Речь по делу Ольги Палем

Адвокат Карабчевский Н. П.

Составить себе вполне определенное понятие о том, что за личность Кандинский, довольно мудрено. Мы имеем даже собствен­норучные его послания и к Палем, и к покойному Довнару, но, к сожалению, в них слишком много говорится «о погоде». Во всяком случае, это, что называется, человек в высшей степени «коррект­ный». Слишком глубоко и откровенно ставить вопросы он не лю­бит; но раз вопрос назрел сам собой, он пытается разрешить его по возможности «прилично», то есть все-таки по-человечески. И на том спасибо!

В лице Палем он, разумеется, не нашел и не мог найти того, чего искал. Ему, деловому и занятому человеку, заезжавшему «отдохнуть» к своей возлюбленной между двумя комиссейскими заседаниями или по дороге из конторы на биржу, требовалось сов­сем иное. Своим постоянным нравственным беспокойством, своими нервными приступами и чувством неудовлетворенности она и его «расстраивала», делала его нервным, беспокойным, чуть не боль­ным. На выручку пришел его добрый приятель, открытая и чест­ная душа, — полковник Калемин. Он порешил, что это надо «ула­дить» и действительно уладил все ко взаимному удовольствию. По его словам, с «Ольгой Васильевной» (Палем), которую он хо­рошо узнал за эти два года, «добрым и ласковым словом можно было проделать решительно все, что угодно». Решено было, что в интересах здоровья и общего нравственного благополучия Палем и Кандинский должны расстаться. При этом бравый полковник по­решил, что его приятель должен «навсегда обеспечить» молодую, одинокую, брошенную на произвол житейских превратностей де­вушку. Он вручил некоторую сумму денег, на первых порах что-то около двух тысяч, в получении которой Палем дала приблизитель­но такую расписку: «Получила то, что мне обещал Кандинский; никаких претензий не имею». Это — деловая аккуратность, при­сущая бухгалтерскому складу ума Кандинского. На все у него имеются номерки, расписки, квитанции. Все его выдачи Палем и даже Довнару проведены по его «торговым книгам».

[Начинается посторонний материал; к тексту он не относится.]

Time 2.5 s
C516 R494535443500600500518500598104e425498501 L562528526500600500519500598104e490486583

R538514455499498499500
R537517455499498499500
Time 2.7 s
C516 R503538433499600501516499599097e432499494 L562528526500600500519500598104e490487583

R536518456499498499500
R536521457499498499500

В сущности, подобная расписка, выданная притом несовершен­нолетней, от возможности заявления «претензий» отнюдь не ограж­дала. Если бы Палем были присущи какие-либо своекорыстные, не говорю уже «шантажные», стремления, она в то время с большим юридическим основанием, чем когда-либо, могла бы возбудить Дело об обольщении несовершеннолетней, сопровождая его всевоз­можными денежными требованиями. Ни о чем подобном даже мысли не возникало. Калемин «отечески» и «дружески» сам уговаривал ее не отказываться от денежного вспомоществования, предназначенного ей Кандинским. Это подтвердил свидетель Кале­мин здесь, на суде, как равным образом удостоверял он и то, что Кандинский нравственно считает себя обязанным и поныне, при всяких тяжелых для Палем обстоятельствах, приходить ей на по­мощь.

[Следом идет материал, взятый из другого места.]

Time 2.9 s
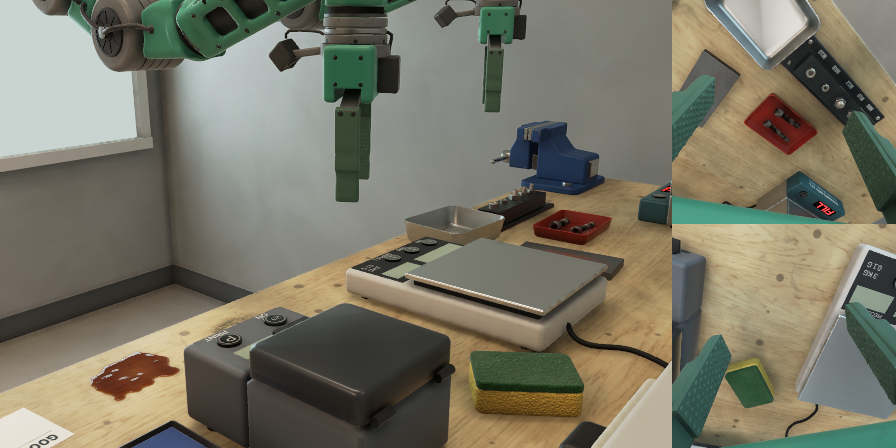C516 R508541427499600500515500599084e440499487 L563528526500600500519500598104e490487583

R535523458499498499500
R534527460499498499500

После разрыва той любовной связи, которая только тяготила обоих, между Палем и Кандинским установились, по-видимому, гораздо более дружеские, более человеческие отношения. Письма их дышат непринужденной нежностью и приязнью. Она называет его «милым котом», иногда «котом сибирским»; он ее — «милым Марусенком» или просто «Марусенком», а то еще, по ее еврейско­му имени «Меня» или «Мариама», которое ему больше нравилось.